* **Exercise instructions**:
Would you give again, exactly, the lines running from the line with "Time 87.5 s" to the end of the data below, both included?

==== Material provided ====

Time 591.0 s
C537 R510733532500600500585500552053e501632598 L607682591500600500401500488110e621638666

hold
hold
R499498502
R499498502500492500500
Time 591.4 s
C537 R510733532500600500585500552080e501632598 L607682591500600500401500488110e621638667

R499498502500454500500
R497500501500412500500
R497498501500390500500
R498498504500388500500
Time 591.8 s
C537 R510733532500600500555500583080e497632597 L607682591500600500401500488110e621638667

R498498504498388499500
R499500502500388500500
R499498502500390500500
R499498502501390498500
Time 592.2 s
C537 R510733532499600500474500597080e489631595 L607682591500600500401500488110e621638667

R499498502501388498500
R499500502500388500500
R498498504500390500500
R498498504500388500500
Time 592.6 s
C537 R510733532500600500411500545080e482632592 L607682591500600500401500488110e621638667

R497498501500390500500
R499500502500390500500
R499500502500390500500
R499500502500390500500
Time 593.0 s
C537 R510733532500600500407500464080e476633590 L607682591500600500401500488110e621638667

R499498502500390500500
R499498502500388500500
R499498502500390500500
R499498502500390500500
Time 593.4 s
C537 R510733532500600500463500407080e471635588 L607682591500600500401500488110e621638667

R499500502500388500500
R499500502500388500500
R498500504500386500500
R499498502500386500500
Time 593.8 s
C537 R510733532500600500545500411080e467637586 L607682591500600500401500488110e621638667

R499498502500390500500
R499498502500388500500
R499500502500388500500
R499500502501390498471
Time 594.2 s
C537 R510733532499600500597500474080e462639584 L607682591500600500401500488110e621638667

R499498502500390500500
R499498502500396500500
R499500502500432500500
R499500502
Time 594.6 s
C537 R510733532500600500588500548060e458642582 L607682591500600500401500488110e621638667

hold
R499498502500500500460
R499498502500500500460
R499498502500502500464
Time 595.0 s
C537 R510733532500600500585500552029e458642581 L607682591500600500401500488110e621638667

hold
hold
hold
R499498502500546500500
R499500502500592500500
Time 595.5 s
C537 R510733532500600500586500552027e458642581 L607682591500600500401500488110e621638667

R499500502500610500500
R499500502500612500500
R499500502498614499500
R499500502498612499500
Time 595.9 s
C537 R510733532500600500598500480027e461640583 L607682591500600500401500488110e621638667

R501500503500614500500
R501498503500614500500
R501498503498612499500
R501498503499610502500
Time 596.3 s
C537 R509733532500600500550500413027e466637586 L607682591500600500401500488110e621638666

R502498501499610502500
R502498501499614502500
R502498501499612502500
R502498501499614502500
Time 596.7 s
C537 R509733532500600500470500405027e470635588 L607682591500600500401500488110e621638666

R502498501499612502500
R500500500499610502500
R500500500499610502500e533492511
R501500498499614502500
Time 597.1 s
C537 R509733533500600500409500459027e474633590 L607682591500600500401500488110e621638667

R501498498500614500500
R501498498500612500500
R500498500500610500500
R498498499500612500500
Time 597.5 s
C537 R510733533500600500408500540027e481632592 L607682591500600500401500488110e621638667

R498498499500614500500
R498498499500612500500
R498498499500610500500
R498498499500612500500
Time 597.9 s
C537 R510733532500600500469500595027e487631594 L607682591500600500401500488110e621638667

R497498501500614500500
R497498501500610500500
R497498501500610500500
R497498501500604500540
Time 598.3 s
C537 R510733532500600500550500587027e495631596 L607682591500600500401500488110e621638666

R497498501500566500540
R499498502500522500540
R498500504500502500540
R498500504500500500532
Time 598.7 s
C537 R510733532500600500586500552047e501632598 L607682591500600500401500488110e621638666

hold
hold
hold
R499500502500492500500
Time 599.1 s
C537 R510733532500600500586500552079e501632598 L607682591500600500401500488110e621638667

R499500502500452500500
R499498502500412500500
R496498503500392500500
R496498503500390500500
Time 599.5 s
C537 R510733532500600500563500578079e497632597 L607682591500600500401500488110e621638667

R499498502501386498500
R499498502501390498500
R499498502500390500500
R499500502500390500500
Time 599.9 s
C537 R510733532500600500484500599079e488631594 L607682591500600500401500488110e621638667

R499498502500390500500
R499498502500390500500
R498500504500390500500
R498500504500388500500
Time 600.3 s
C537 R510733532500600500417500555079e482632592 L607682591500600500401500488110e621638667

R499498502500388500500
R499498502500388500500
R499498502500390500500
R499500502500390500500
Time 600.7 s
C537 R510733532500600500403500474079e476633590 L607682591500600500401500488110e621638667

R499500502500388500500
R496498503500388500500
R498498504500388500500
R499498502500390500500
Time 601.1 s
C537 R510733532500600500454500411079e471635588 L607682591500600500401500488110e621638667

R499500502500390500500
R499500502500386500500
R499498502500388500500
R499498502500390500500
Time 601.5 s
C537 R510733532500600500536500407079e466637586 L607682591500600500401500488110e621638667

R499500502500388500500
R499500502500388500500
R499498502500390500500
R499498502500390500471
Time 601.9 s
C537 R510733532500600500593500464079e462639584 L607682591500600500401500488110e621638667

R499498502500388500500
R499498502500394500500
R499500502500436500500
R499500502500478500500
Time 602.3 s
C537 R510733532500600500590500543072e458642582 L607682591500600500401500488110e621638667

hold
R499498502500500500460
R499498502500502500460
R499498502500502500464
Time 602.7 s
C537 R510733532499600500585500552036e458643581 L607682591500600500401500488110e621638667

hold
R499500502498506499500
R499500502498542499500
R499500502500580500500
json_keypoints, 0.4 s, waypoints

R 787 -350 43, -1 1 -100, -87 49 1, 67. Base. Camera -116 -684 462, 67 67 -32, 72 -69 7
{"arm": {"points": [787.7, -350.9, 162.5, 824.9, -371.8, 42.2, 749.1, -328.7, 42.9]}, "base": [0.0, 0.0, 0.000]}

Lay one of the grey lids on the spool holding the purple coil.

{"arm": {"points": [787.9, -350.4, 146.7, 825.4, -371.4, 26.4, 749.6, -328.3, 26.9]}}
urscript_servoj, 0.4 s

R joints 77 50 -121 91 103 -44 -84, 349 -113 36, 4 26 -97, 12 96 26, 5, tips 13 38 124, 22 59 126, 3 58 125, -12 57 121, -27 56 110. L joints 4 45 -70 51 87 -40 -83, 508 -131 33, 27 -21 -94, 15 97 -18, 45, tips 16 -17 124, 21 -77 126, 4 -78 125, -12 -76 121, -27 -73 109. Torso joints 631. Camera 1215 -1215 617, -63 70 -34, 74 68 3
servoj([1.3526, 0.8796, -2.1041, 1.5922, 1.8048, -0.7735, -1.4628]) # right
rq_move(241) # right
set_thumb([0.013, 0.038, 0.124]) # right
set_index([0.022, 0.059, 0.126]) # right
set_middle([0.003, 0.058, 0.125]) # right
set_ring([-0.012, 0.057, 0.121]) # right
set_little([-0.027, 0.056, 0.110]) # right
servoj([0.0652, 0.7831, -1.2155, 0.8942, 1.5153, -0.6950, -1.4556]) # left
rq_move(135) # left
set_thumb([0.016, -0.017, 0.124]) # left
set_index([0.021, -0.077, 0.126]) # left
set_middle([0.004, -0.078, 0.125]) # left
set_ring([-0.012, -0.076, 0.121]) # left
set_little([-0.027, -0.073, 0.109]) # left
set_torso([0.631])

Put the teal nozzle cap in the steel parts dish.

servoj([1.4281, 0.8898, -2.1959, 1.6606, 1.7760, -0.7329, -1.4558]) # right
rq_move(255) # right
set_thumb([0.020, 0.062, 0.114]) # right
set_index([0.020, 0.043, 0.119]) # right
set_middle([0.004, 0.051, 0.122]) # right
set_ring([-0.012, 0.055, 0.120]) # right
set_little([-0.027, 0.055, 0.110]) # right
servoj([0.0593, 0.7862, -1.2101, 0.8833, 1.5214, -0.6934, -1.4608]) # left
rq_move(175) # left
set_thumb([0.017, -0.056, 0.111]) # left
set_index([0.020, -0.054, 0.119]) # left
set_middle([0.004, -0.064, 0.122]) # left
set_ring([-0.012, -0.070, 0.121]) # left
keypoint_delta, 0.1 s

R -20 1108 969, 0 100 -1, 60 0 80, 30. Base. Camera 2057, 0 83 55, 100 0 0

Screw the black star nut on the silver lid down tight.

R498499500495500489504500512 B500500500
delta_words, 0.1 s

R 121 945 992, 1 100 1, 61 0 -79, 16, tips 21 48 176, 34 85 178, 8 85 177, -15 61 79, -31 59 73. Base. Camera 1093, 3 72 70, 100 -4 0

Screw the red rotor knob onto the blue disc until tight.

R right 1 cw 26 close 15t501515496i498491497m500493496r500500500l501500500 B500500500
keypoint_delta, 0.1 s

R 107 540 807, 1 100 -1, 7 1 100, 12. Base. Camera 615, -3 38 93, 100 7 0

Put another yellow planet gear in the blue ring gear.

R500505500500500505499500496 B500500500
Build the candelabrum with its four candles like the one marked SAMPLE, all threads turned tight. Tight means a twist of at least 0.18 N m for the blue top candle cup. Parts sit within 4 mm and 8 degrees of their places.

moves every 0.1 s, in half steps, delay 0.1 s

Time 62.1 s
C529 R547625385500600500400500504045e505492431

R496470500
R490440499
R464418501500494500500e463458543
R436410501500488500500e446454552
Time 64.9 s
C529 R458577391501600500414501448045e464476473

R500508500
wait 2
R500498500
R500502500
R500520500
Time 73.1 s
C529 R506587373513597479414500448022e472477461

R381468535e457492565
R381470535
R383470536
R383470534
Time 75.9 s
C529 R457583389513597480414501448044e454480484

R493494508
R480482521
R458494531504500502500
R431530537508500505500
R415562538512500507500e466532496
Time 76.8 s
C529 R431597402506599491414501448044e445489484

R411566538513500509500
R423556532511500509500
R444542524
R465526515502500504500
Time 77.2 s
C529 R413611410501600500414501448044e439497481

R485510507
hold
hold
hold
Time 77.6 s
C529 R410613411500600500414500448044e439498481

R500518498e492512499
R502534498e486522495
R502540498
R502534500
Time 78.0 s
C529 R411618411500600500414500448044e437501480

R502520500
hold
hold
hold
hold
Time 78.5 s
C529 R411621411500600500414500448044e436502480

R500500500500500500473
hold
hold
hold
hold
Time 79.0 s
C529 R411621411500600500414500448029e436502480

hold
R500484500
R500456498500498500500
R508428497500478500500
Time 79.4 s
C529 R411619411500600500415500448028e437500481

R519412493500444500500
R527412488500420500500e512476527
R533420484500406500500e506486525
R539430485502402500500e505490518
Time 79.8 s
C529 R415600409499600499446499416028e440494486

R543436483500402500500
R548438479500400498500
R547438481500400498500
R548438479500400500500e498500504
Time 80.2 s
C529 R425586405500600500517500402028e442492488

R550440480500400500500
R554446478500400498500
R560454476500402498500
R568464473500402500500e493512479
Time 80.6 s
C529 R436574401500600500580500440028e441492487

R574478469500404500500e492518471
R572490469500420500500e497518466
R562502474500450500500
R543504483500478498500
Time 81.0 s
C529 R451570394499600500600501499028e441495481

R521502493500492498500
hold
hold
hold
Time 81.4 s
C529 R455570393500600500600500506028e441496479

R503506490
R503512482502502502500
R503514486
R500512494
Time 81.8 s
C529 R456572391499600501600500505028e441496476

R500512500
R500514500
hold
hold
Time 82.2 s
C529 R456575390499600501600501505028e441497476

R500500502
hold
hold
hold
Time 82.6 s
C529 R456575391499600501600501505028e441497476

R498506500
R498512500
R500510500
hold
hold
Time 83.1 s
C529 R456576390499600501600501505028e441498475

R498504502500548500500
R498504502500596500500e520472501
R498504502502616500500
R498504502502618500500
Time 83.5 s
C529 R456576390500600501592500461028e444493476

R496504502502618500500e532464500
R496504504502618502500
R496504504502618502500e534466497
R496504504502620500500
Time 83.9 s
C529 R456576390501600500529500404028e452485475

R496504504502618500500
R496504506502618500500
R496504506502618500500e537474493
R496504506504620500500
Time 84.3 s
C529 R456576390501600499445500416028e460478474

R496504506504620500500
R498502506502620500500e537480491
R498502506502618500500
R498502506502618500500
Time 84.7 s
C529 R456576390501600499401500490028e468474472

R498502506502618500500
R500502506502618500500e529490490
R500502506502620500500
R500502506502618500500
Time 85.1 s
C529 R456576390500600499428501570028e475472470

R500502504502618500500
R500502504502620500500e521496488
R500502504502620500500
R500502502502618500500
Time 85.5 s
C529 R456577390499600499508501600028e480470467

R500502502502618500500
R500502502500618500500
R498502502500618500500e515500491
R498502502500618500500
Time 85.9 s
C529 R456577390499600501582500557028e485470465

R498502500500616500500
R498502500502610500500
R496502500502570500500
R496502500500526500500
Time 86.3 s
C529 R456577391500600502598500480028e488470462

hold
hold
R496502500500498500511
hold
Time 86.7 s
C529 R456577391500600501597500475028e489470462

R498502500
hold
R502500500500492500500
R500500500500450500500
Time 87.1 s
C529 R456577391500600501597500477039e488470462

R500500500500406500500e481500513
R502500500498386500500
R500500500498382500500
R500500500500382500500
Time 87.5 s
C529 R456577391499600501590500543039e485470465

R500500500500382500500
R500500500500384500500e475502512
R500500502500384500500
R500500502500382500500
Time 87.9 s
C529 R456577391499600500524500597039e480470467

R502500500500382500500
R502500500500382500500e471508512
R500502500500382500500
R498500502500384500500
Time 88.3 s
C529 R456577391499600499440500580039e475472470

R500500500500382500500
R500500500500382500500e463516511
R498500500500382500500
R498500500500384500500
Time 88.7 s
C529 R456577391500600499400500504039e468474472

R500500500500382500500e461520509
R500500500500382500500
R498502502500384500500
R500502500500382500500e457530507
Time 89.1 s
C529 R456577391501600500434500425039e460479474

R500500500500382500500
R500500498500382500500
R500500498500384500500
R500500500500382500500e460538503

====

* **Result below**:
Time 87.5 s
C529 R456577391499600501590500543039e485470465

R500500500500382500500
R500500500500384500500e475502512
R500500502500384500500
R500500502500382500500
Time 87.9 s
C529 R456577391499600500524500597039e480470467

R502500500500382500500
R502500500500382500500e471508512
R500502500500382500500
R498500502500384500500
Time 88.3 s
C529 R456577391499600499440500580039e475472470

R500500500500382500500
R500500500500382500500e463516511
R498500500500382500500
R498500500500384500500
Time 88.7 s
C529 R456577391500600499400500504039e468474472

R500500500500382500500e461520509
R500500500500382500500
R498502502500384500500
R500502500500382500500e457530507
Time 89.1 s
C529 R456577391501600500434500425039e460479474

R500500500500382500500
R500500498500382500500
R500500498500384500500
R500500500500382500500e460538503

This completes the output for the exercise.